HOLOPIS.COM, JAKARTA – Presiden RI Prabowo Subianto menegaskan komitmennya untuk melakukan reformasi besar-besaran di sektor pendidikan. Fokus utama pemerintah mencakup perbaikan infrastruktur sekolah hingga percepatan digitalisasi pembelajaran di seluruh Indonesia.
Dalam sebuah dialog yang tayang Sabtu (21/3/2026), Prabowo mengungkapkan ambisi besar pemerintah untuk merenovasi hingga 300 ribu sekolah dalam lima tahun ke depan. Target ini meningkat tajam dibanding capaian sebelumnya.
“Saya sedang melaksanakan perbaikan fisik sekolah-sekolah. Tahun lalu kita hanya mampu 17 ribu sekolah. Tahun ini 70 ribu sekolah. Tahun depan saya ingin naik 90 ribu sekolah. Lima tahun saya ingin selesaikan 300 ribu sekolah,” ujar Prabowo.
Tak hanya fokus pada bangunan fisik, pemerintah juga mendorong transformasi digital di dunia pendidikan. Salah satu langkah konkret adalah distribusi lebih dari 288 ribu papan pintar interaktif ke berbagai sekolah, termasuk di wilayah tertinggal, terdepan, dan terluar (3T).
Perangkat ini dirancang untuk membantu proses belajar menjadi lebih menarik dan efektif.

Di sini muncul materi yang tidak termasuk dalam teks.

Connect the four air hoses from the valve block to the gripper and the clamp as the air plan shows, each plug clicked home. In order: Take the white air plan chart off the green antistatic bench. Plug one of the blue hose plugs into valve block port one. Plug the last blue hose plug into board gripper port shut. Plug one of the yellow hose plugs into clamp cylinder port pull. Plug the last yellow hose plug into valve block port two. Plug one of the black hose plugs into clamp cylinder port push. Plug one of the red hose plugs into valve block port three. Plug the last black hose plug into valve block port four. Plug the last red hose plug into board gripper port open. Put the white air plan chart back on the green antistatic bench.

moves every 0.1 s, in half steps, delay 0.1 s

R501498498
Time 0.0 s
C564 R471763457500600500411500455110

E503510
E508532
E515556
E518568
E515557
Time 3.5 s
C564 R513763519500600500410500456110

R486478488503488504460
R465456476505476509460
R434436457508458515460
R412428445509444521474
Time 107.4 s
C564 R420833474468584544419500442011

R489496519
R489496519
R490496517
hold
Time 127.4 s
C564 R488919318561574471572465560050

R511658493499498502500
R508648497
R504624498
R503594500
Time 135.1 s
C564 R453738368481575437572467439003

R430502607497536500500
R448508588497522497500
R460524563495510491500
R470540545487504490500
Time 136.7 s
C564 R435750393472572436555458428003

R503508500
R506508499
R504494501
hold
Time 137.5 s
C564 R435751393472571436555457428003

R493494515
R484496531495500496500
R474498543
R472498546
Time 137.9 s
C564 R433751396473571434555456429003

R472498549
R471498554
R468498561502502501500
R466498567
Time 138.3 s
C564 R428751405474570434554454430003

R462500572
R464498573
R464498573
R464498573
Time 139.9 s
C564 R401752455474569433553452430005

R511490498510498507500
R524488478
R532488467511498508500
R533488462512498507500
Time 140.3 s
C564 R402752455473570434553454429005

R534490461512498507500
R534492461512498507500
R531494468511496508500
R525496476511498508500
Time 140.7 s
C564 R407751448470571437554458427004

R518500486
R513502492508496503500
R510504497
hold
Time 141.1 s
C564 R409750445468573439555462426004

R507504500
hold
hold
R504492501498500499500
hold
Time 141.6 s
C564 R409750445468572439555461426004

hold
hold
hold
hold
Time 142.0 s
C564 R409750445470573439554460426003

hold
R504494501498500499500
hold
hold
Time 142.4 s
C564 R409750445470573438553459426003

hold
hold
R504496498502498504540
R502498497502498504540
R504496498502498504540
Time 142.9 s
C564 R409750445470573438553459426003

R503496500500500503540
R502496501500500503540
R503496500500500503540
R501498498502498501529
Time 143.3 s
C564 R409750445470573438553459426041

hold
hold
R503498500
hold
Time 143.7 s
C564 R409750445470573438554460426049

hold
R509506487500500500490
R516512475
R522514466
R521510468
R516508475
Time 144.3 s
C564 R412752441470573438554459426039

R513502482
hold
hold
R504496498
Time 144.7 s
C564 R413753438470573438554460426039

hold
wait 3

Materi pembelajaran telah disematkan dalam sistem sehingga dapat diakses berulang kali oleh siswa.
“Di tiap interactive ini ada software yang kita isi, hampir semua silabus pelajaran ada di situ. Jadi habis satu kelas pelajaran, kalau guru ingin ulangi, ada,” jelasnya.
Lebih jauh, Prabowo juga menyiapkan sistem pengajaran terpusat untuk mengatasi ketimpangan kualitas guru di berbagai daerah. Melalui konsep ini, guru-guru terbaik akan mengajar secara terpusat dan dapat diakses oleh sekolah yang kekurangan tenaga pengajar.
“Nanti kita punya studio, guru-guru terbaik akan ngajar di sekolah yang tidak ada guru matematika, yang tidak ada guru bahasa Inggris, dia dapat pelajaran. Dan Interactive, kita bisa monitor di kelas,” tambahnya.
Menurut Prabowo, langkah ini merupakan bagian dari strategi besar dalam meningkatkan kualitas sumber daya manusia Indonesia agar mampu bersaing di era global.
“Ini lompatan-lompatan dalam langkah human capital,” tegasnya.
Dengan kombinasi perbaikan infrastruktur dan digitalisasi, pemerintah berharap kualitas pendidikan nasional meningkat signifikan dan berdampak langsung pada pertumbuhan ekonomi Indonesia ke depan.